NN hidden layer to logistic regression model same as original NN?

In the ranking section of the feed-based-system segment, under the “Stacking Models and online learning”, the author suggests a Neural Network can be used for this stacking technique by feeding the hidden layer into a logistic regression model.

Similarly, for neutral networks, rather than predicting the probability of events, you can just plug-in the output of the last hidden layer as features into the logistic regression models.

Neural Networks are essentially stacked logistic regression models (or equivalents depending on whether the activation layer is sigmoid or something else like tanh or relu). Removing the last layer which predicts a single value, and replacing it with a logistic regression layer that predicts a single value seems to leave you with essentially the same thing?

Is this “online learning” concept mean that if the NN has L layers, you would train all L layers offline, then freeze L-1 and retrain the last layer online?

If there was no online learning then both concept of just adding the last layer in NN or a separate logistic regression model will pretty much mean the same thing and you are right that it won’t make much sense to do it that way.

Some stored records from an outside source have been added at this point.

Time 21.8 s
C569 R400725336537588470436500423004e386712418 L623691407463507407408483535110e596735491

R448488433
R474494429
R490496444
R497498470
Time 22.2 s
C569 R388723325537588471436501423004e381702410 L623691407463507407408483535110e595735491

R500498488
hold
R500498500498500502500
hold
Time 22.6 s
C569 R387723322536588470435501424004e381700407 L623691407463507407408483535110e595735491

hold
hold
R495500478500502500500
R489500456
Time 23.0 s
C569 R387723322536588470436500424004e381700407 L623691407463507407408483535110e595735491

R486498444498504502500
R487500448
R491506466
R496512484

But, in this particular discussion, the final model being proposed is a logistic regression model with online learning that essentially is a function of f (raw features, tree features, NN features). So, in this particular setting of online learning, using the last hidden layer and applying online learning on top of it should definitely be advantageous as it allows us to learn the updated weights for all the last NN layer features rather than learn the weight of one feature (if we were just using NN model final output).